10:28 am on Oct 4, 2003 (gmt 0)

10+ Year Member



>> I'm also toying with the idea of hosting it myself from my home but I'm having trouble figuring out how much that would cost... <<
I don't think your local ISP would appreciate that... :)

airpal

8:24 pm on Oct 31, 2003 (gmt 0)

10+ Year Member



Beware, unlimited bandwidth is the biggest myth of all hosting companies! I used to be a reseller of Verio services about 2 years ago, and after using a large amount of their bandwidth on their "unlimited" plans they simply said pay up for your extra bandwidth or we'll shut down your servers. Luckily enough, we got out of there and after growing a lot, finally own all our servers and buy bandwidth directly from the carrier. So, I can tell you from experience, that anybody that offers unlimited bandwidth = TROUBLE!
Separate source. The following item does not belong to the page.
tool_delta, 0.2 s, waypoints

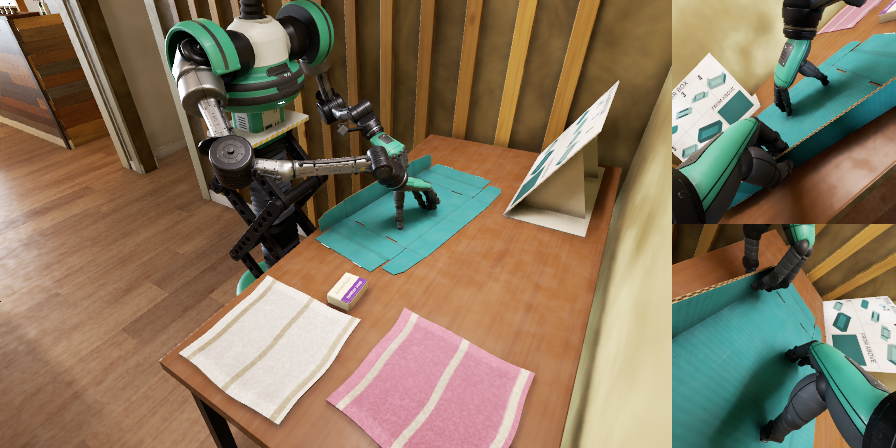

I run a hosting company myself, and will tell you that when the big news release comes, you better be prepared, because your traffic surge will be enormous. That's why our lowest server spec is a P4 2.8GHZ w/ 1GB DDR! Another hosting company that I know was hosting the infamous iraqi minister site on one of their servers, and that server went down within minutes because of the huge surge of requests. A regular one-processor dedicated server is usually not enough to handle a huge traffic surge. It is best to have either a dual processor/scsi hard drive (for the movie files) server or a load-balancing solution. If you have any more questions, please feel free to sticky me (that doesn't sound right).

P.S. Tgecho is right, your ISP will usually act quickly to shut down your webserver. Besides, 300GB/month is 1mbit outgoing, which is not easy to achieve, even with residential broadband connections.